Open adalke opened 5 years ago
Currently, the closure value of 6 indicates a six-membered ring. I think that a stronger argument would need to be made to give up this nice feature.
I see your point. You describe the project as "A variant of SMILES for use in machine-learning". I don't think machine-learning systems do better if '6' indicates a six-membered ring, instead of '4'.
However, I believe your point is that "SMILES", at least as Weininger envisions it, is fundamentally meant for humans, so should include some of that human-centered worldview to be honestly called a SMILES variant.

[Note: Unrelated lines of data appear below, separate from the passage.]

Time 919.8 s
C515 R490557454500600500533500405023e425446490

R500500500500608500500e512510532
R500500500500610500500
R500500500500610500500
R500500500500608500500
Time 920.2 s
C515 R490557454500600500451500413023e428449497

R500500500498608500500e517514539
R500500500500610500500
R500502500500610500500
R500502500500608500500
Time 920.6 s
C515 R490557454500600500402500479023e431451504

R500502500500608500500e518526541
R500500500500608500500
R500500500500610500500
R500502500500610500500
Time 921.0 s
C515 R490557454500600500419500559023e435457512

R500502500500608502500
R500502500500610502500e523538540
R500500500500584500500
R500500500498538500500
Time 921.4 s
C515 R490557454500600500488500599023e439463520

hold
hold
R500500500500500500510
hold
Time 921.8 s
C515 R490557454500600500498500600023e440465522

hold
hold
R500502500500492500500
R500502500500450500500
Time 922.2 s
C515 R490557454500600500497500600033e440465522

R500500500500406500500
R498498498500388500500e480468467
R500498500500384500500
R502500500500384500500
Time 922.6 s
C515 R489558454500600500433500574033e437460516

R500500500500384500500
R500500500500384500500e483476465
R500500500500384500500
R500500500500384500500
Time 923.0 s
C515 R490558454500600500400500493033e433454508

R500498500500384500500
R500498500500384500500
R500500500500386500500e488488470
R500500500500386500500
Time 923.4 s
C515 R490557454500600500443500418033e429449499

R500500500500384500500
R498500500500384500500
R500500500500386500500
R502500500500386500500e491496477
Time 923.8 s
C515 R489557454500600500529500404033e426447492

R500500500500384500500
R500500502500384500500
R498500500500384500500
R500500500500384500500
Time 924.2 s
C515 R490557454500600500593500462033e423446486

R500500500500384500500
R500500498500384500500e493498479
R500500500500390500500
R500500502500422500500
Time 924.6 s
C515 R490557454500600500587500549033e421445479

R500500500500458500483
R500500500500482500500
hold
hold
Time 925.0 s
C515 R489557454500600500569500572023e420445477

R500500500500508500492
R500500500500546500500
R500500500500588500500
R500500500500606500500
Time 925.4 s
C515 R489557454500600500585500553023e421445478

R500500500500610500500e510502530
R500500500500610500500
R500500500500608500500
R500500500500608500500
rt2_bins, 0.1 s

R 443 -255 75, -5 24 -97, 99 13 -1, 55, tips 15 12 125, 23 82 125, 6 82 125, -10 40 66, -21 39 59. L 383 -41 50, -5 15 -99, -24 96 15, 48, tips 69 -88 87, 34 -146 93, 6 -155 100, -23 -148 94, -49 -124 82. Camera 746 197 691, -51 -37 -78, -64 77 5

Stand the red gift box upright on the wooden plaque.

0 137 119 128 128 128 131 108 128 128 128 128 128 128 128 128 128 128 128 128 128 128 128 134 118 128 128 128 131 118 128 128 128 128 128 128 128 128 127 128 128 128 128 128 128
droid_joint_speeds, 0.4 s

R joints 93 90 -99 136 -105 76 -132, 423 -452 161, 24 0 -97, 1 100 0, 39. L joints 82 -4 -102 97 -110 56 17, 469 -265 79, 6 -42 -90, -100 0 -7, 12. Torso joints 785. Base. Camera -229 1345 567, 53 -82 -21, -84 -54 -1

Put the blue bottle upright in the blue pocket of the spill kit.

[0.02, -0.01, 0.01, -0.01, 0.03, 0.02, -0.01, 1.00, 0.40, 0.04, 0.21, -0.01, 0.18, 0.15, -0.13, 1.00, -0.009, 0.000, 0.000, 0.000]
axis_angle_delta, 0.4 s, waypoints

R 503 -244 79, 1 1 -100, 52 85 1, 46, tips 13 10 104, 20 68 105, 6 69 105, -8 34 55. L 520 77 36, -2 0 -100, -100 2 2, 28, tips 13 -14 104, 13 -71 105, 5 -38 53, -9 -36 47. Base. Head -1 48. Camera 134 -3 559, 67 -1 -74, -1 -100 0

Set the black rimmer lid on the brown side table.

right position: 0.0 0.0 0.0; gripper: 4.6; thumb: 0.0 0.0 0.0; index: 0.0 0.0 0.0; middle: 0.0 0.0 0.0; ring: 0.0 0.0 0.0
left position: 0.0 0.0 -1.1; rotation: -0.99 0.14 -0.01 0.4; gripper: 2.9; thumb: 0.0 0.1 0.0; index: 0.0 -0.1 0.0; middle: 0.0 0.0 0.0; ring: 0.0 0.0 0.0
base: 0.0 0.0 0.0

I can respect that decision.
I think there's also room for a variant which is less SMILES-ish in syntax but easier to use by naive systems (algorithms which don't specifically know the (Deep)SMILES grammar).
The closure values "0" and "1" will never be seen in the current DeepSMILES. C0 is meaningless, and C1 has a loop to itself.
Proposal 1: Shift the closure numbers so that "CC0" corresponds to what is currently "CC2".
The closure value "2" can only be seen with dot disconnections, as for example C.C2. Otherwise, a 2 always links to the previous atom, as CC2 or CN)C2. If #6 is implemented, such that closures cannot cross a dot disconnection, then the closure value "2" will never exist in a valid DeepSMILES.
Proposal 2: Shift the closure numbers so that "CCC0" corresponds to what is currently "CCC3".
This would make the closure values 0, 1, and 2 be useful.